— Ну вот ватрушечки испробуйте. Может быть, вы, господин офицер, отведаете?
Листницкий свесил голову.
— Вы мне?
— Да, да. — Священник буравил его угрюмыми глазами и улыбался одними тонкими глазами под невеселой порослью волокнистых, в проталинках усов.
— Спасибо. Не хочу.
— Напрасно. Входящее в уста не оскверняет. Вы не в армию?
— Да.
— Помогай вам бог.
Листницкий сквозь пленку дремы ощущал будто издалека добиравшийся до слуха густой голос священника, и мнилось уже, что это не священник говорит жалующимся басом, а есаул Громов.
— …Семья, знаете ли, бедный приход. Вот и еду в полковые духовники. Русский народ не может без веры. И год от году, знаете ли, вера крепнет. Есть, конечно, такие, что отходят, но это из интеллигенции, а мужик за бога крепко держится. Да… Вот так-то… — вздохнул бас, и опять поток слов, уже не проникающих в сознание.

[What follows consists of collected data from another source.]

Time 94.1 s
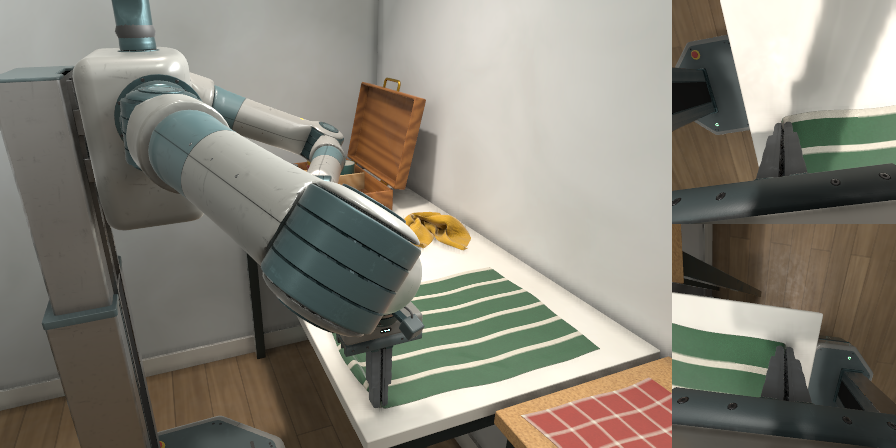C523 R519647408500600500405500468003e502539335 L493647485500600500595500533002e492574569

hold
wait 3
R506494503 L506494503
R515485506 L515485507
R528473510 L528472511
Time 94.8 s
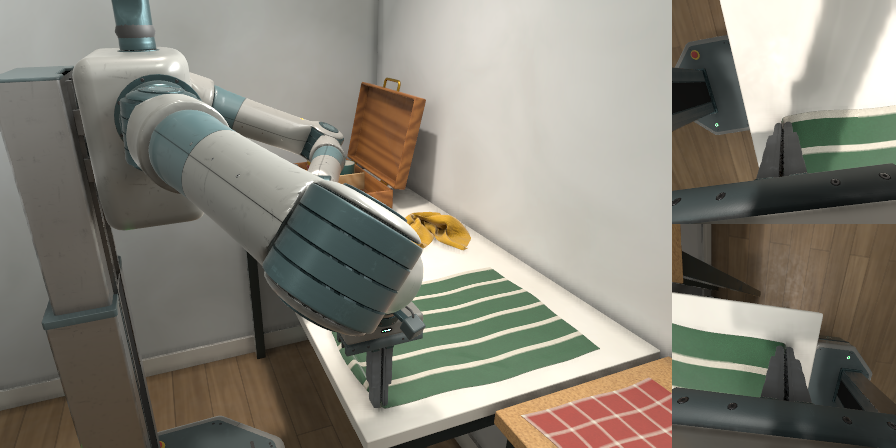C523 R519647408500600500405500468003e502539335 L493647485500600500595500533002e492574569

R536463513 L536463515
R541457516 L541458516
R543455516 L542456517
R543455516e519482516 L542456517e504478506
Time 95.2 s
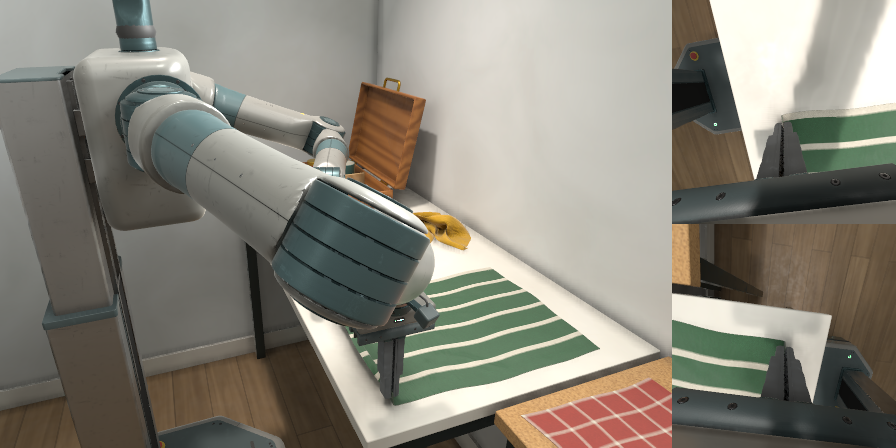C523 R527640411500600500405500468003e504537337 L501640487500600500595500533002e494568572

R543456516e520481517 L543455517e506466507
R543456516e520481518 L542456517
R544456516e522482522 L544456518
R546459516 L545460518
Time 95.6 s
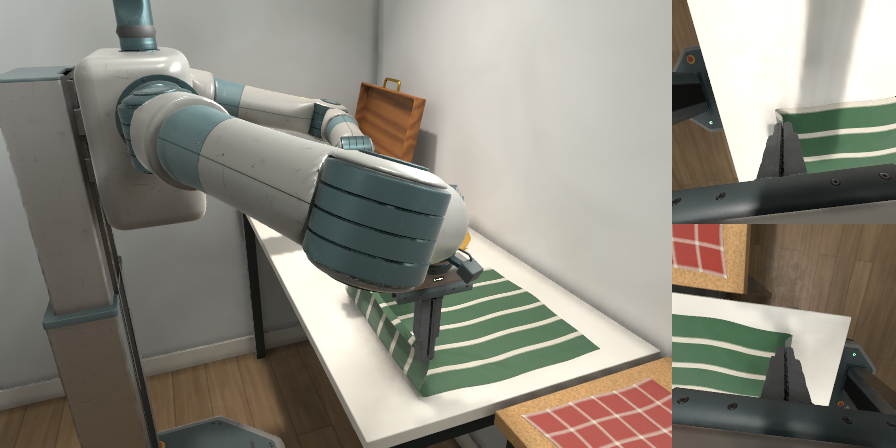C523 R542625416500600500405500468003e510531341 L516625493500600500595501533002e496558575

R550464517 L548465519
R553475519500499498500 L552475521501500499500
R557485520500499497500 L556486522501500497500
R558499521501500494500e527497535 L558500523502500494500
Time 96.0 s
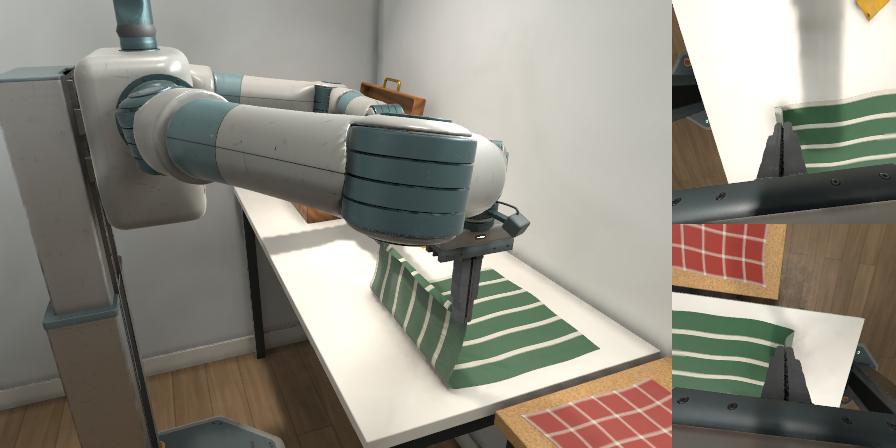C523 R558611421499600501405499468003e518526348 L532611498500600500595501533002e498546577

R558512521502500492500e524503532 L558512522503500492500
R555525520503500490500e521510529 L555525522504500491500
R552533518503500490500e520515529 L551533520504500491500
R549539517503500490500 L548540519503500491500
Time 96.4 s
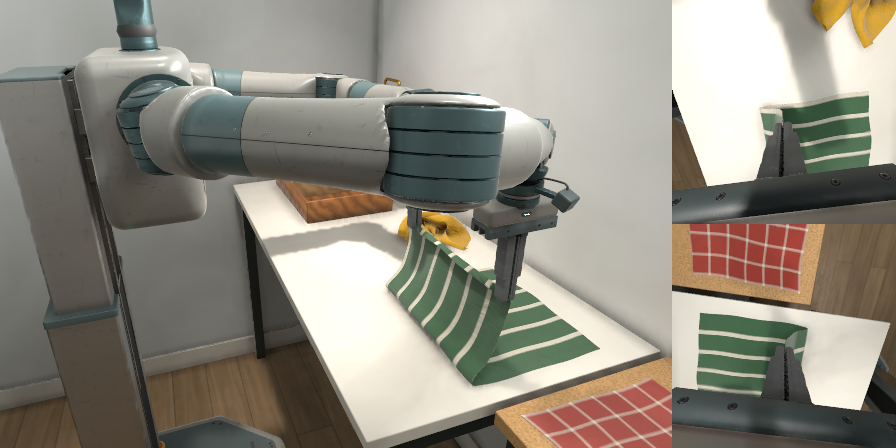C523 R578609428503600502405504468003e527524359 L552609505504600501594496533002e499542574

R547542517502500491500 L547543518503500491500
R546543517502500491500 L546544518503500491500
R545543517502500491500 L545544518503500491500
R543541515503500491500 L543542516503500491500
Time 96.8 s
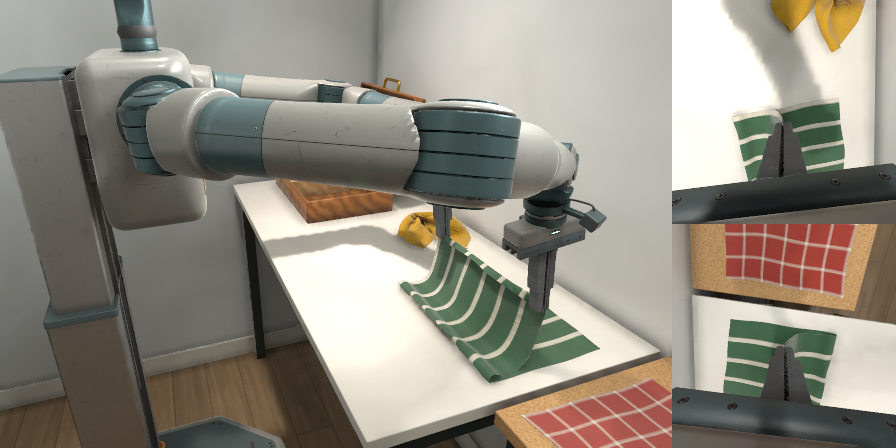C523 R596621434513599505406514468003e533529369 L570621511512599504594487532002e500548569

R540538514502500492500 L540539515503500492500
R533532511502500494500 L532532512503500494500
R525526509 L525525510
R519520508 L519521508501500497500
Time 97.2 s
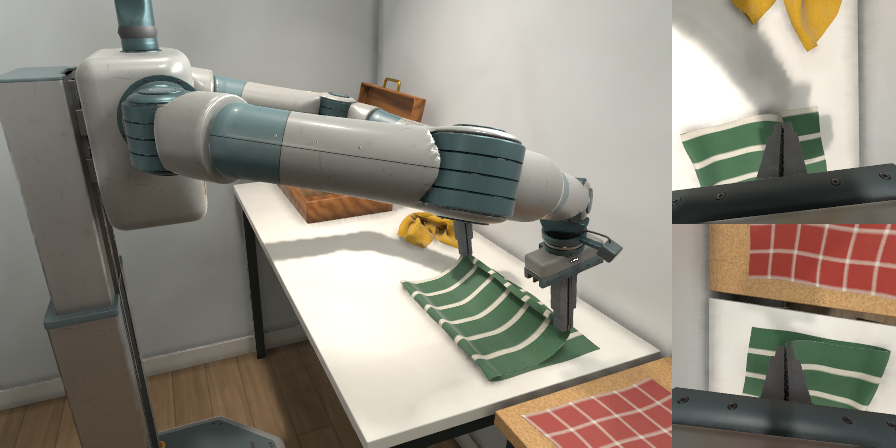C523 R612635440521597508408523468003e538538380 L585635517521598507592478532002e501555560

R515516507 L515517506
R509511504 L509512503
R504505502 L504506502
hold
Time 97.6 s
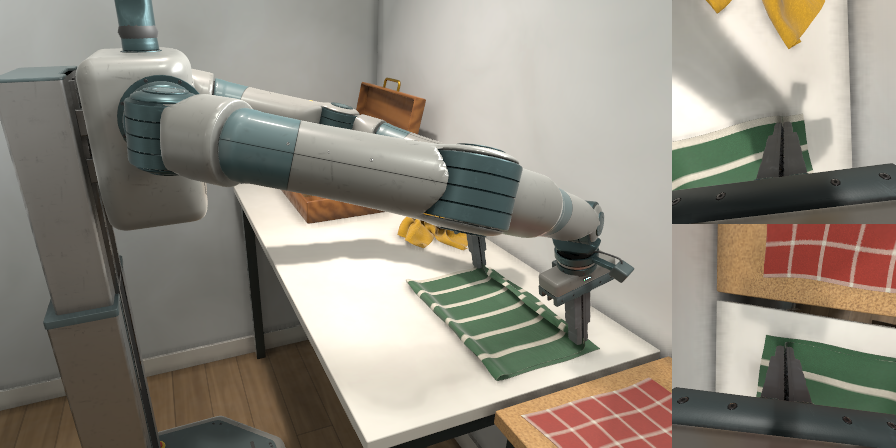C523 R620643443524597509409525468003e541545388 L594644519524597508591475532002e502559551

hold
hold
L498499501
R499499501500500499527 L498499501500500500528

Листницкий засыпал. Последнее, что ощутил наяву, — запас свежей краски дощатого в мелкую полоску потолка и окрик за окном:
— Багажная принимала, а мне дела нет!
«Что багажная принимала?» — ворохнулось сознание, и ниточка незаметно оборвалась. Освежающий после двух бессонных ночей, навалился сон. Проснулся Листницкий, когда поезд оторвал уже от Петрограда верст сорок пространства. Ритмично татакали колеса, вагон качался, волнуемый рывками паровоза, где-то в соседнем купе вполголоса пели, лиловые косые тени бросал фонарь.
Полк, в который получил назначение сотник Листницкий, понес крупный урон в последних боях, был выведен из сферы боев и спешно ремонтировался конским составом, пополнялся людьми.
Штаб полка находился в большой торговой деревне Березняги. Листницкий вышел из вагона на каком-то безымянном полустанке. Там же выгрузился походный лазарет. Справившись у доктора, куда направляется лазарет, Листницкий узнал, что он перебрасывается с Юго-Западного фронта на этот участок и сейчас же тронется по маршруту Березняги — Ивановка — Крышовинское. Большой багровый доктор очень нелюбезно отзывался о своем непосредственном начальстве, громил штабных из дивизии и, лохматя бороду, поблескивая из-под золотого пенсне злыми глазами, изливал свою желчную горечь перед случайным собеседником.
— Вы меня можете подвезти до Березнягов? — перебил его на полуслове Листницкий.
— Садитесь, сотник, на двуколку. Поезжайте, — согласился доктор и, фамильярно покручивая пуговицу на шинели сотника, ища сочувствия, грохотал сдержанным басом: — Ведь вы подумайте, сотник: протряслись двести верст в скотских вагонах для того, чтобы слоняться тут без дела, в то время как на том участке, откуда мой лазарет перебросили, два дня шли кровопролитнейшие бои, осталась масса раненых, которым срочно нужна была наша помощь. — Доктор со злым сладострастием повторил: «кровопролитнейшие бои», налегая на «р», прирыкивая.
— Чем объяснить эту несуразицу? — из вежливости поинтересовался сотник.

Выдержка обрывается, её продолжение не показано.